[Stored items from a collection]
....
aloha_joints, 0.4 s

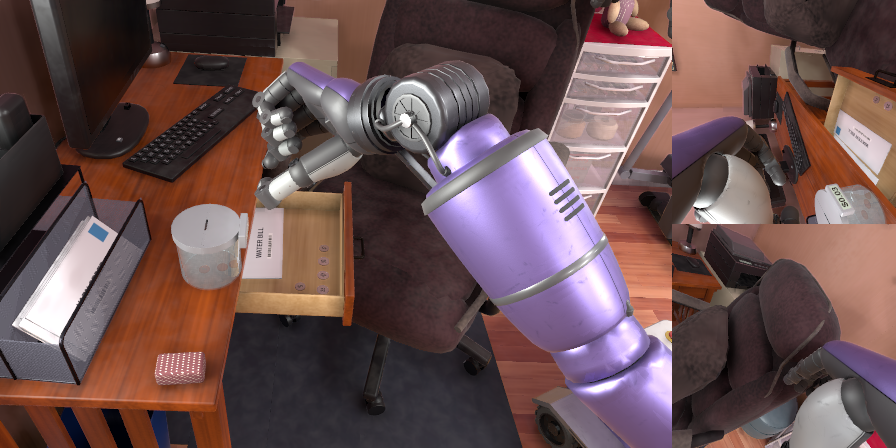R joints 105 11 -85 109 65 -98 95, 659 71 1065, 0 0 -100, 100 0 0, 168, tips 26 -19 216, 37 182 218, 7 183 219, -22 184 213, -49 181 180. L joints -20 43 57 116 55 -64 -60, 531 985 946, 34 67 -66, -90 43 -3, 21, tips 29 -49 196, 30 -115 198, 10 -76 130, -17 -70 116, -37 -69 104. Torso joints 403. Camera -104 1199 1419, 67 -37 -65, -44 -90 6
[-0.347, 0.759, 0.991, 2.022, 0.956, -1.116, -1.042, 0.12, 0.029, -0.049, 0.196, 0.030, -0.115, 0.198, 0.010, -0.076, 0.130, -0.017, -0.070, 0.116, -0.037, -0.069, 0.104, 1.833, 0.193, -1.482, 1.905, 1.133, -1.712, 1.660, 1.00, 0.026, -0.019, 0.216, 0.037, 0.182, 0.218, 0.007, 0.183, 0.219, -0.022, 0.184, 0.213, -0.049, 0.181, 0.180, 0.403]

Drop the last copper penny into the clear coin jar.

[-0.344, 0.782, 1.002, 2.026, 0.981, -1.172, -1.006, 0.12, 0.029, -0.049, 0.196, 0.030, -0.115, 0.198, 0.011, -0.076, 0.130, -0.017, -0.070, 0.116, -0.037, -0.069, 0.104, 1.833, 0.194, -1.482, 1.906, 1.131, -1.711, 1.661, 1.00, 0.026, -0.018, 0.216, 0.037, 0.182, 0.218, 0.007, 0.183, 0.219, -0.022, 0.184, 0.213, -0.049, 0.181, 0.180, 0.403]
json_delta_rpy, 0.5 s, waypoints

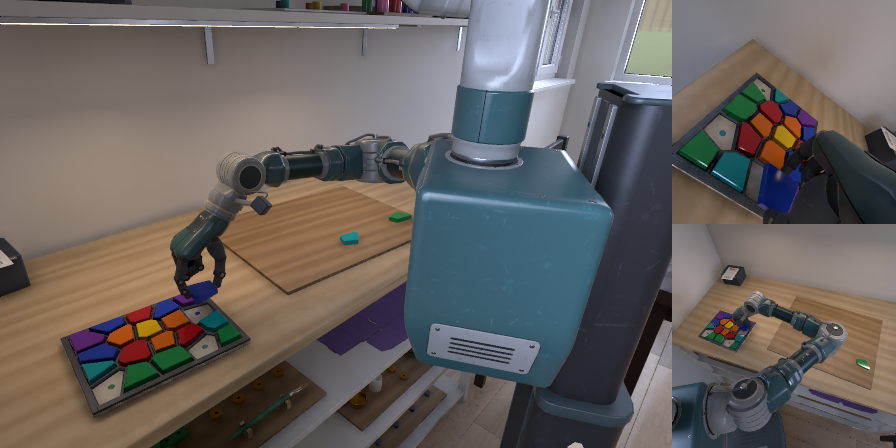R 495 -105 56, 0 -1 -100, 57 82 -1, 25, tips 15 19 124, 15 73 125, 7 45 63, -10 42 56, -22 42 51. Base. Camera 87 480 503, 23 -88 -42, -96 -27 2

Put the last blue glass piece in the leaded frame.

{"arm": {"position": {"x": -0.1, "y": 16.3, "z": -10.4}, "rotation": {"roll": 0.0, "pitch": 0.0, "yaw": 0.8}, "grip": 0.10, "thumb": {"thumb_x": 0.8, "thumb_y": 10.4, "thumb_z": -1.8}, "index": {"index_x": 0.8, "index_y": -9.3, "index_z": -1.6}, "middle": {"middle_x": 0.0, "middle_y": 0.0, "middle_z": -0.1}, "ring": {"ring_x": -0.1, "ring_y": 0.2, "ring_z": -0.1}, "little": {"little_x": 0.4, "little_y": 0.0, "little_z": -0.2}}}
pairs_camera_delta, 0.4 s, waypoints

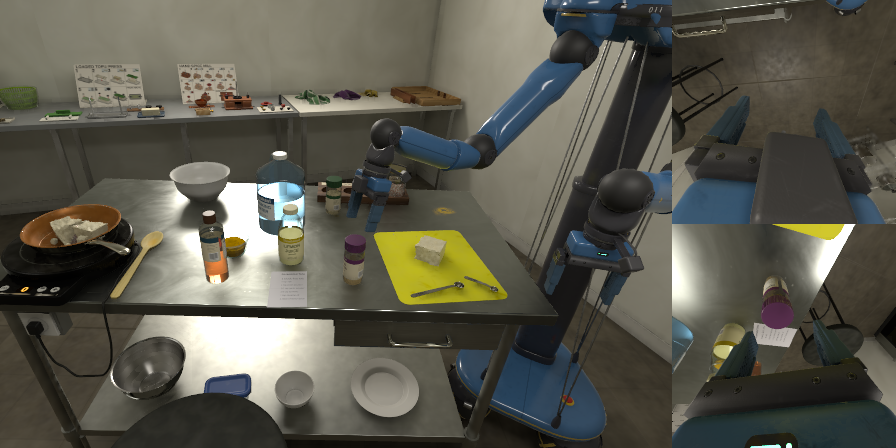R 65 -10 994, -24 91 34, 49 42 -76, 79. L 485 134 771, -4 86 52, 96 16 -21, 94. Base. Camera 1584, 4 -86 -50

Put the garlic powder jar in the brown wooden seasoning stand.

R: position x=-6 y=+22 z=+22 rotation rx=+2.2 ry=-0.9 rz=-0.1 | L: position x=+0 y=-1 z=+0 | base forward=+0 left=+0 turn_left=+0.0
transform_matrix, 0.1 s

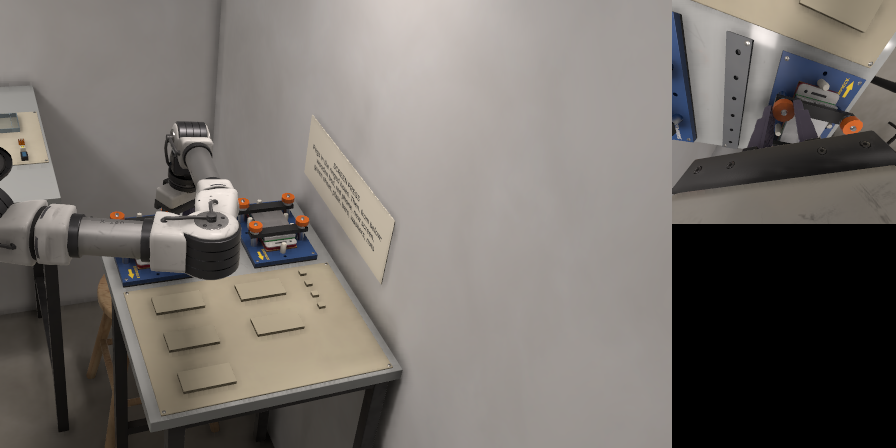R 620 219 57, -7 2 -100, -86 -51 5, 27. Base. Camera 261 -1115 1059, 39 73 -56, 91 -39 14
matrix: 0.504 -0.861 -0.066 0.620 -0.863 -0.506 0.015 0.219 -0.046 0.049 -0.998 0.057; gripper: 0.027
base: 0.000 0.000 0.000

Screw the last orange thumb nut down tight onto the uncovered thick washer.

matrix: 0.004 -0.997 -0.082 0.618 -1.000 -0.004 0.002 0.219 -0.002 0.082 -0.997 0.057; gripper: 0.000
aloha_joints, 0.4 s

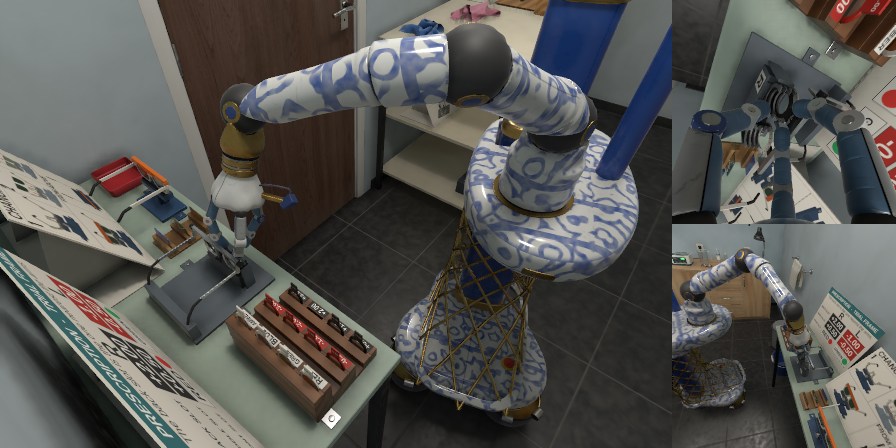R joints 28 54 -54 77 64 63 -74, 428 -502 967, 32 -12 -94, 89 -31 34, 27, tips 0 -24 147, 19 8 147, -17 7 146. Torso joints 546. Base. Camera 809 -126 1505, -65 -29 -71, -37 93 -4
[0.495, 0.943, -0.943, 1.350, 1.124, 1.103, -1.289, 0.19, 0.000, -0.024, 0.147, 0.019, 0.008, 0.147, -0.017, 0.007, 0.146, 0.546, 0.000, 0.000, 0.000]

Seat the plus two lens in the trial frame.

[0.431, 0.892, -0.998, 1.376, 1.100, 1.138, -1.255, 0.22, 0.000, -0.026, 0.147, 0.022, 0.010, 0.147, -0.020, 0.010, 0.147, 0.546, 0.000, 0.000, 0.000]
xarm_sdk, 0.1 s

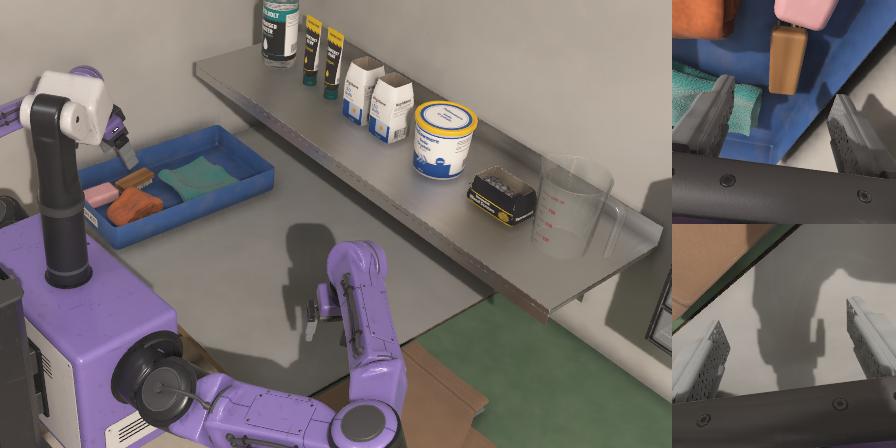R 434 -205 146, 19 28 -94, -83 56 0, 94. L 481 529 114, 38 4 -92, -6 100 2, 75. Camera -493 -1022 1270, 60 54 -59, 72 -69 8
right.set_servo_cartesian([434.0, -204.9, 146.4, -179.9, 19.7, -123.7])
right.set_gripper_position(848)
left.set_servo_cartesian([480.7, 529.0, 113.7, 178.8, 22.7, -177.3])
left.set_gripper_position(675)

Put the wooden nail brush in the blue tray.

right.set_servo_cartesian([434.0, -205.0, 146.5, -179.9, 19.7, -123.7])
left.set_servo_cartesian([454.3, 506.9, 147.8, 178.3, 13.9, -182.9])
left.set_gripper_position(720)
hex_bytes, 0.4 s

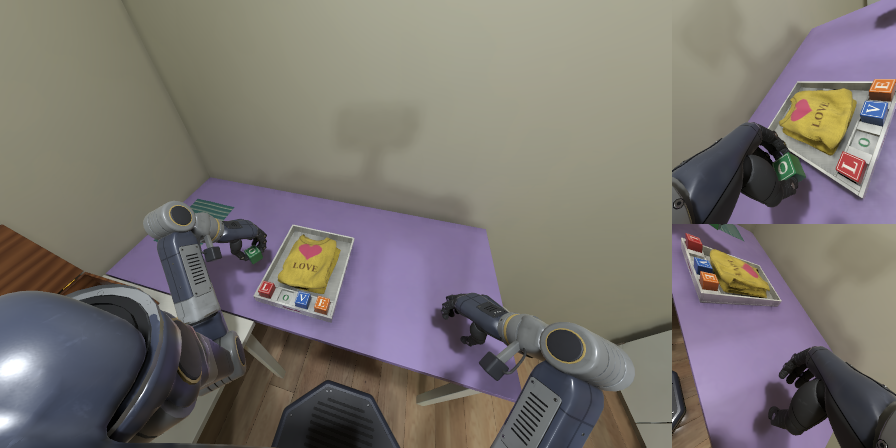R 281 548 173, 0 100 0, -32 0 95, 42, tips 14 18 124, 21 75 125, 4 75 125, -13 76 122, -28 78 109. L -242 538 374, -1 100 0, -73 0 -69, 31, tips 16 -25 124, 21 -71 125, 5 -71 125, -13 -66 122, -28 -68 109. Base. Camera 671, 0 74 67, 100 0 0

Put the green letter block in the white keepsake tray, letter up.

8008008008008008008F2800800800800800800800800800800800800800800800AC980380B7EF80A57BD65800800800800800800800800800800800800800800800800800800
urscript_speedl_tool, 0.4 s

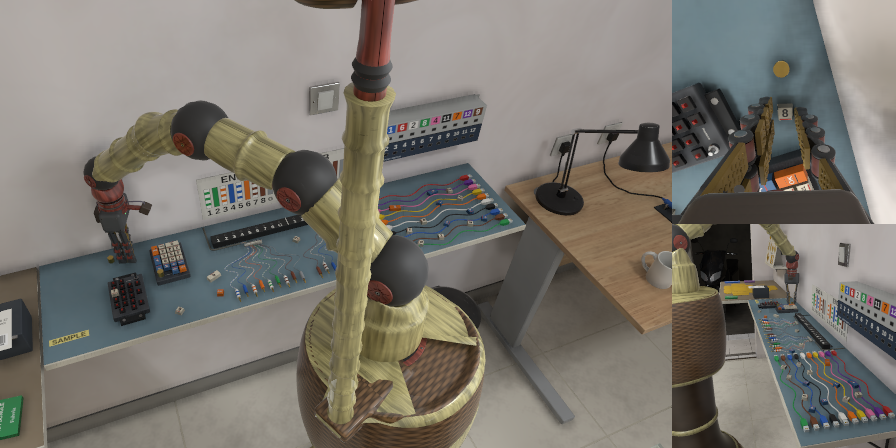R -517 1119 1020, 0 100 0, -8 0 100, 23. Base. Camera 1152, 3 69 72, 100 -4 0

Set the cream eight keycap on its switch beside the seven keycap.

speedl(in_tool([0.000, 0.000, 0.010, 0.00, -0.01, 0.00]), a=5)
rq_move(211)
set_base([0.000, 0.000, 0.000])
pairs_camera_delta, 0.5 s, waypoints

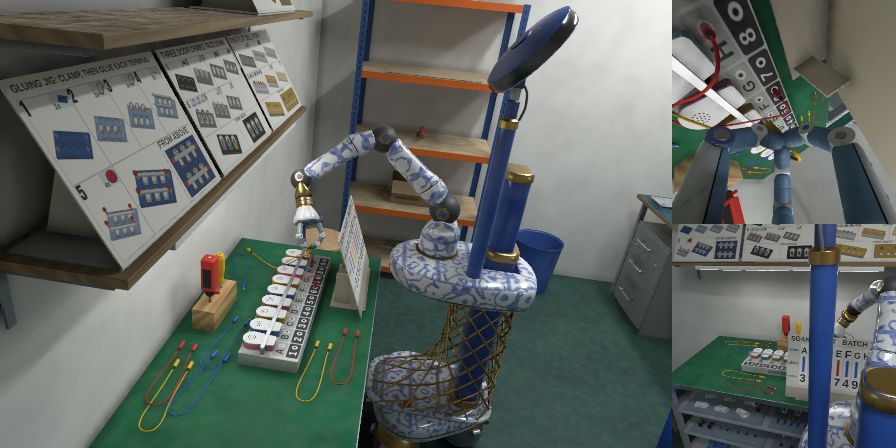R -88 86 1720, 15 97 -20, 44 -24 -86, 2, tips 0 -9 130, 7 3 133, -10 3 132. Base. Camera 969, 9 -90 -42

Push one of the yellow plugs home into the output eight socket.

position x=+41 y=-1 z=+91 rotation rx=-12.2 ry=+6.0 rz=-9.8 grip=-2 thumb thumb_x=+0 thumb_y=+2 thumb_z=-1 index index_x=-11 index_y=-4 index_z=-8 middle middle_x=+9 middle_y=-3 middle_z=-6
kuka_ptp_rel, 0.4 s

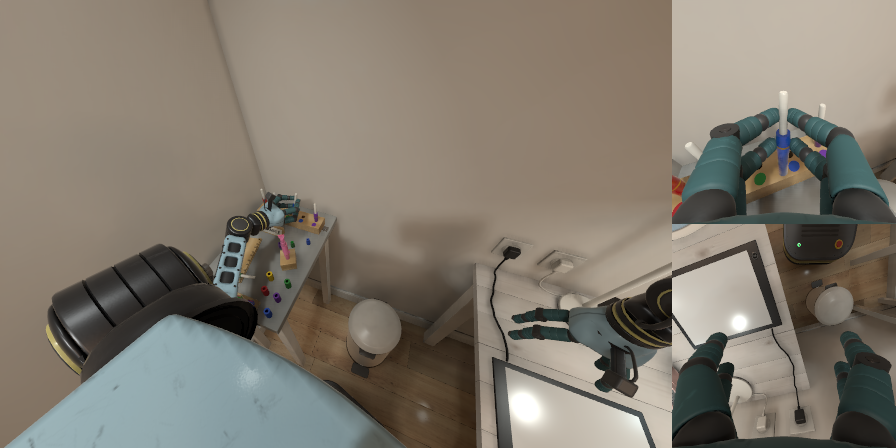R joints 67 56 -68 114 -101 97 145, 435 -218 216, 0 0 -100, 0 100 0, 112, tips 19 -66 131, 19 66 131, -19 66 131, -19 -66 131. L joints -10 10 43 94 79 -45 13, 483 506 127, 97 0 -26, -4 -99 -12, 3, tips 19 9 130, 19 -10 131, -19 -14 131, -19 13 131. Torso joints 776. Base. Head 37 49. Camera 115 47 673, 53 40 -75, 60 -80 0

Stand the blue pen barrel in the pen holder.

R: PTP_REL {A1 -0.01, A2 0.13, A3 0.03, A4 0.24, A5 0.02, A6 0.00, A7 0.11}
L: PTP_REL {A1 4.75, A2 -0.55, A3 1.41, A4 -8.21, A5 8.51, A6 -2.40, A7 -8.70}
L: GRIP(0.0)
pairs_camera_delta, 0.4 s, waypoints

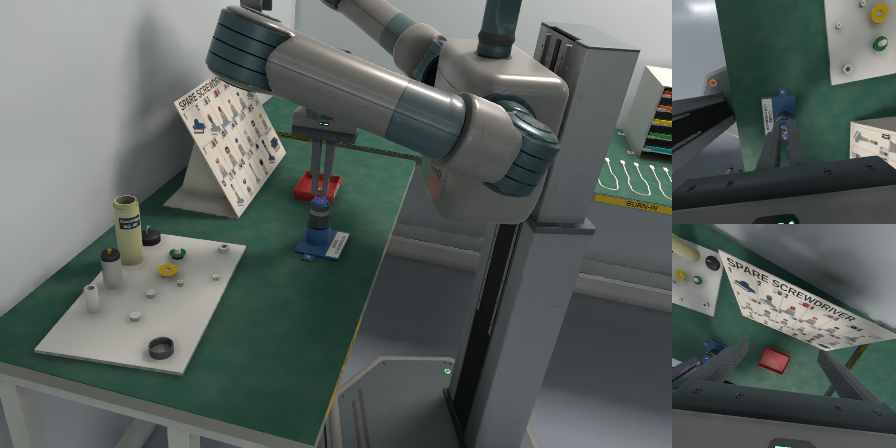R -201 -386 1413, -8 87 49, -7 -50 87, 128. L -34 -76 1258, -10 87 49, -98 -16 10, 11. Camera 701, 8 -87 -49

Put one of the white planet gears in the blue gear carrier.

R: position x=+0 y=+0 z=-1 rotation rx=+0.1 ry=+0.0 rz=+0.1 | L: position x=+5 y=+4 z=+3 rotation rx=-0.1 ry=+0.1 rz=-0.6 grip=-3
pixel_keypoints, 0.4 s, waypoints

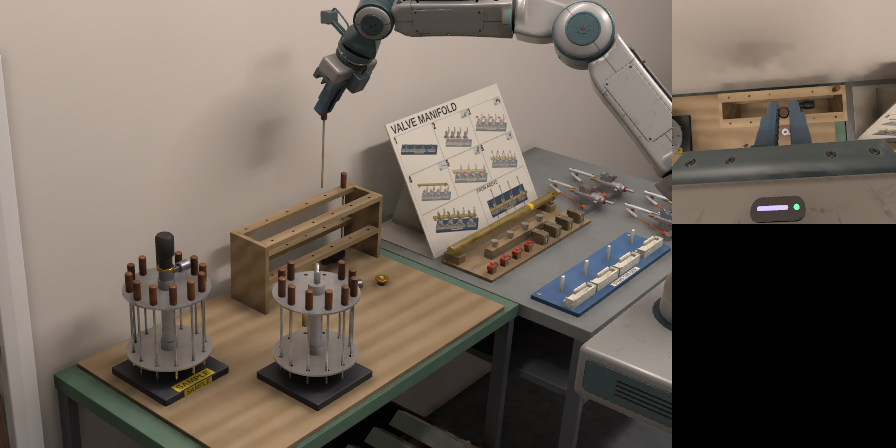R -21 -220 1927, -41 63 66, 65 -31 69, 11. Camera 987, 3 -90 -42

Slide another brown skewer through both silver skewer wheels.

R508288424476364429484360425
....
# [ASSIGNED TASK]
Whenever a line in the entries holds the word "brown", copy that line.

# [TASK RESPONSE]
Put the garlic powder jar in the brown wooden seasoning stand.
Slide another brown skewer through both silver skewer wheels.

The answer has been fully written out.